Comparison of single-phase Newtonian and non-Newtonian nanofluid and two-phase models for convective heat transfer of nanofluid flow in backward-facing step

Abstract

The aim is to investigate the application of nanofluids for improving the heat transfer in a backward-facing step channel. Numerical simulations are performed using single-phase models for both Newtonian and non-Newtonian fluids in the Reynolds number range 280–470. Constant and temperature-dependent thermo-physical properties of different volume fractions (0–4%) of nanoparticles are considered. The thermal enhancement of the nanofluids within the channel is analyzed and compared with the experimental data. A detailed comparison of different CFD models is established.
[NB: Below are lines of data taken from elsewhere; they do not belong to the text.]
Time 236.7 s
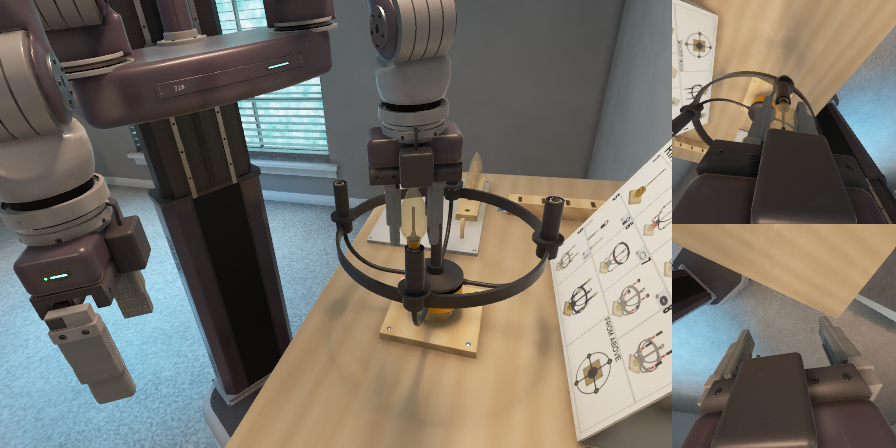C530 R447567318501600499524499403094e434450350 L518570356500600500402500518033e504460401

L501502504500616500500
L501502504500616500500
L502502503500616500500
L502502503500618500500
Numerical results are obtained with two types of single-phase models (Newtonian and non-Newtonian) and three types of two-phase models (mixture, volume of fluid (VOF), Eulerian) and compared with experimental results obtained for the Nusselt number. The finite volume method is used to solve the system of governing partial differential equations describing the steady-state, two-dimensional, laminar, mixed convective flow in a micro backward facing step channel with uniform heat flux. The single-phase and two-phase models predict practically equivalent hydrodynamic fields, but significantly different thermal fields are observed in our results. The performance efficiency coefficient (PEC) is determined using single-phase and two-phase methods for Al2O3-water nanofluids at different Reynolds numbers to investigate their thermal performance.